Anger as a gift

I did not get angry before becoming a mom. I felt angry but I didn’t give in to this feeling. It wasn’t necessary. There was no place or use for it. I was never wronged in such a way to cause me to call out my anger and use it as a shield. 

On the other hand, the well justified anger of my mom, often saved me from my own selfishness and wallowing in self pity. 

Imagine how many time my teenage self would see the world through a limited perspective and would blame others for my feelings. I could easily be sad, frustrated. I could compare myself to others and want more and still be dissatisfied when I got it. Maybe even more hopeless when I realized the empty place in my heart would only get bigger as I tried to fill it with all the wrong things. 

Then I would say or do something that enraged my mom. Suddenly the focus would shift. I would instantly forget about myself. It saved me from my own self pity and selfishness. 

Gentle parenting cuddles sin, pets the nasty greed, affirms and approves all the crazy selfish behavior.

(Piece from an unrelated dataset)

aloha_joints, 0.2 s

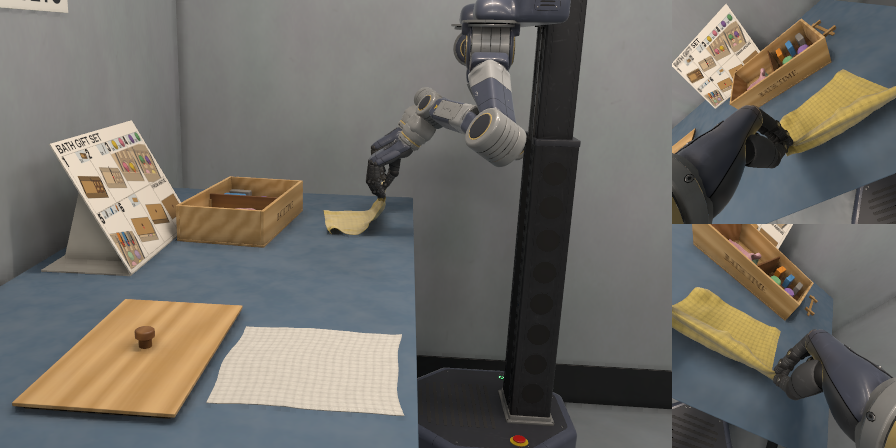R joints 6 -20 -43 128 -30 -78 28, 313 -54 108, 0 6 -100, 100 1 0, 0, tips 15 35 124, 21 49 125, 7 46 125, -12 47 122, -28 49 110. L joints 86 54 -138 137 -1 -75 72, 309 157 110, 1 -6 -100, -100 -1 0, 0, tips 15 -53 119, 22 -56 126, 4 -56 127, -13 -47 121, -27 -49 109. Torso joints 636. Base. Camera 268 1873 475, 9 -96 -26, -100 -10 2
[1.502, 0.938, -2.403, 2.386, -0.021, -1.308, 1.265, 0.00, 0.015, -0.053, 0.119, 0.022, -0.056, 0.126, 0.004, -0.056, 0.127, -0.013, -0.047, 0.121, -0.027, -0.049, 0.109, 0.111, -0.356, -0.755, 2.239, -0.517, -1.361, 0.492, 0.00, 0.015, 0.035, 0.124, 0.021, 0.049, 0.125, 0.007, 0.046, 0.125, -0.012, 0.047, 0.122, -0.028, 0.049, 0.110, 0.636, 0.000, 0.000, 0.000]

When a pinch of holy anger could say a clear stop to annoying altitudes and trains of thoughts that lead to death. 

Mothers, God gives us a gift of holy anger to unleash motivated by love, fear or loss, motivated by discomfort while we give a milion chances. Don’t waste your holy anger by turning it inwards. 

I cried many hours in despair, feeling my anger eating from the inside. Injustice, disobedience, abuse of my poor nerves, kids are selfish and self serving, and it helps them survive.

But when we set limits and trace them with clarity and anger, and we are honest with ourselves and others… well then there might just be hope for us all.